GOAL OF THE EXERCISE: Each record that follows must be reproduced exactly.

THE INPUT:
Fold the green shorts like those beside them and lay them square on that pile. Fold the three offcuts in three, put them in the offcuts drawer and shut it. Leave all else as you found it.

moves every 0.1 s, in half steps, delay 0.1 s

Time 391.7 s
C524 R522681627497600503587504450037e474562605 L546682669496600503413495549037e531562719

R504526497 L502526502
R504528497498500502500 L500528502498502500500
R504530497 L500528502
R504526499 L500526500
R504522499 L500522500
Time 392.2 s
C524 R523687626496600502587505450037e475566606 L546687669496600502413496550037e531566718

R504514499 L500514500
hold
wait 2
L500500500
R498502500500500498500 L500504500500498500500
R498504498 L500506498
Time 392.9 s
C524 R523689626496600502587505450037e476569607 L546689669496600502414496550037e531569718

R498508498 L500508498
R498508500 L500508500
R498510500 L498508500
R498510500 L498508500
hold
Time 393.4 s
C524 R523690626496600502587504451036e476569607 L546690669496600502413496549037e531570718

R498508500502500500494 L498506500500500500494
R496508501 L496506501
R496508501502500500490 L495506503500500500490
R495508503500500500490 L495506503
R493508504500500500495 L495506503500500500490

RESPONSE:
Fold the green shorts like those beside them and lay them square on that pile. Fold the three offcuts in three, put them in the offcuts drawer and shut it. Leave all else as you found it.

moves every 0.1 s, in half steps, delay 0.1 s

Time 391.7 s
C524 R522681627497600503587504450037e474562605 L546682669496600503413495549037e531562719

R504526497 L502526502
R504528497498500502500 L500528502498502500500
R504530497 L500528502
R504526499 L500526500
R504522499 L500522500
Time 392.2 s
C524 R523687626496600502587505450037e475566606 L546687669496600502413496550037e531566718

R504514499 L500514500
hold
wait 2
L500500500
R498502500500500498500 L500504500500498500500
R498504498 L500506498
Time 392.9 s
C524 R523689626496600502587505450037e476569607 L546689669496600502414496550037e531569718

R498508498 L500508498
R498508500 L500508500
R498510500 L498508500
R498510500 L498508500
hold
Time 393.4 s
C524 R523690626496600502587504451036e476569607 L546690669496600502413496549037e531570718

R498508500502500500494 L498506500500500500494
R496508501 L496506501
R496508501502500500490 L495506503500500500490
R495508503500500500490 L495506503
R493508504500500500495 L495506503500500500490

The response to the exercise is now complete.